I am not throwing my hands up in horror or whining about it. I was genuinely interested in whether people thought it was an appropriate word for a teacher to use. There are clearly different opinions and I have already said I am not going to say anything to the school.

Having reflected a bit more, as I said before it is not a word I use. I feel it is negative and I would be really disappointed if I heard my DC using it to describe their friends because it is not a nice thing to say. So maybe that is why I think a teacher should not be using it to describe a student.

OP posts:
Whereisegg · 16/07/2014 14:49

But your dh says she's bossy!

my2bundles · 16/07/2014 14:55

I have a child who is constantly being bossed about by a few children a school, it needs to be brought to parents attention and dealt with because this behaviour affects other children negatively. Im fed up of the softly softly approach by some teachers and parents, if a child displays this kind of behaviour it needs to be brought to attention and it needs dealing with. Call the behaviour what it is, this softly approach only hurts other children in the long run.

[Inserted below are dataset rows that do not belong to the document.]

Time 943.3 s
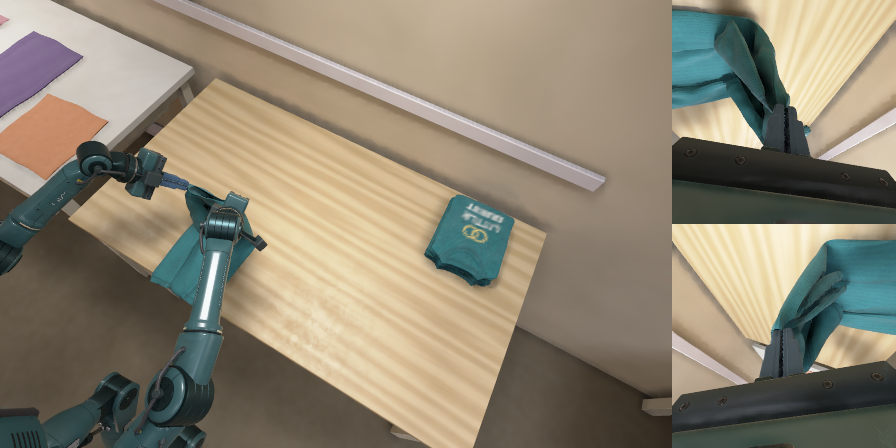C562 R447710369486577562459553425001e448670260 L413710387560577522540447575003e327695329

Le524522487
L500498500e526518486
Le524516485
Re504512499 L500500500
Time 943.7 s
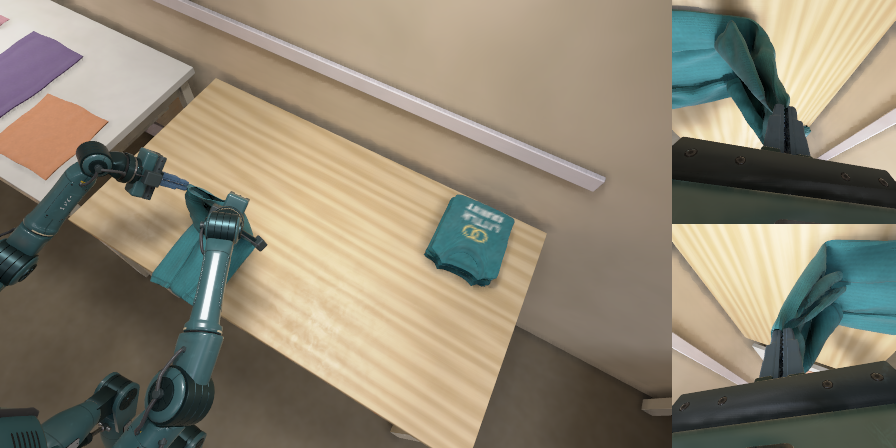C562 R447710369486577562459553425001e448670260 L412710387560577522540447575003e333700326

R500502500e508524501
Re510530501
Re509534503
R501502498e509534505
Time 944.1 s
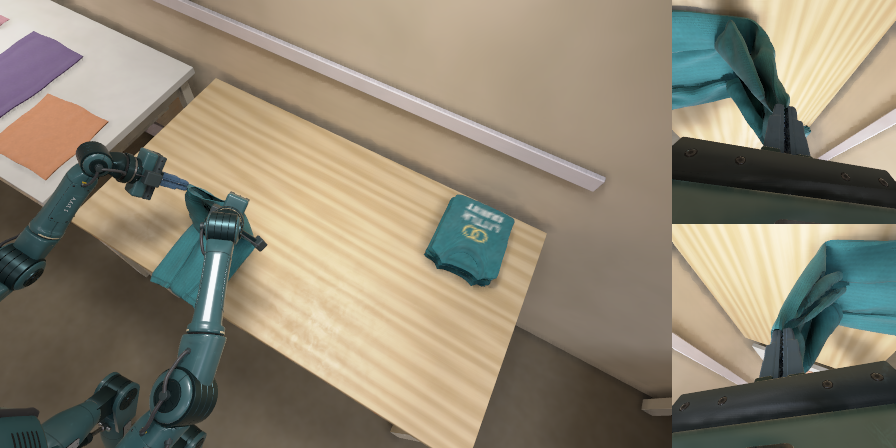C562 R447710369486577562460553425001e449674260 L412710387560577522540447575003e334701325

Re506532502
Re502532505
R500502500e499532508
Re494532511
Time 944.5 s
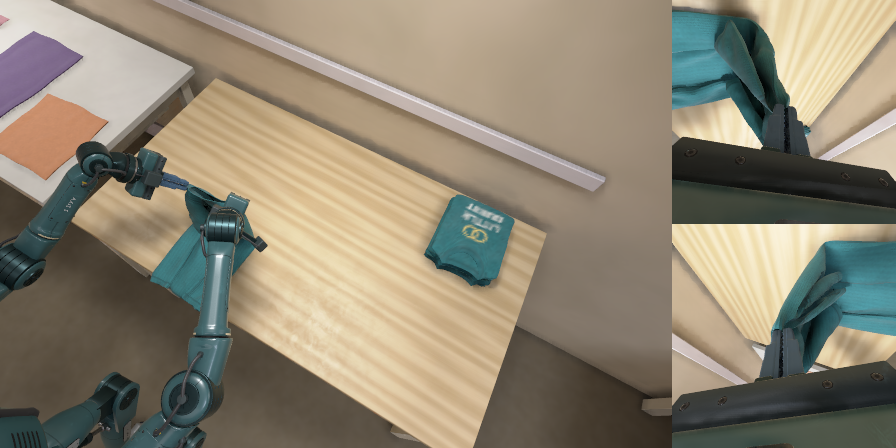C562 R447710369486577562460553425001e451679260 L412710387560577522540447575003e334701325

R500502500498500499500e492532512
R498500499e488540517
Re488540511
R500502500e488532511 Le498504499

LadyLemongrab · 16/07/2014 14:57

God, give me someone (teacher, Dr, boss, friend, MNer) who uses straight forward, unambiguous language any time over someone who skirts round the issue and ultimately becomes ineffective at communicating their point.

It's rather pathetic that we are willing to accept a negative being reported but only if using slightly opaque language.

What difference does it make? You want the information, and the word itself isn't offensive. It's 'bossy' not cunt, after all.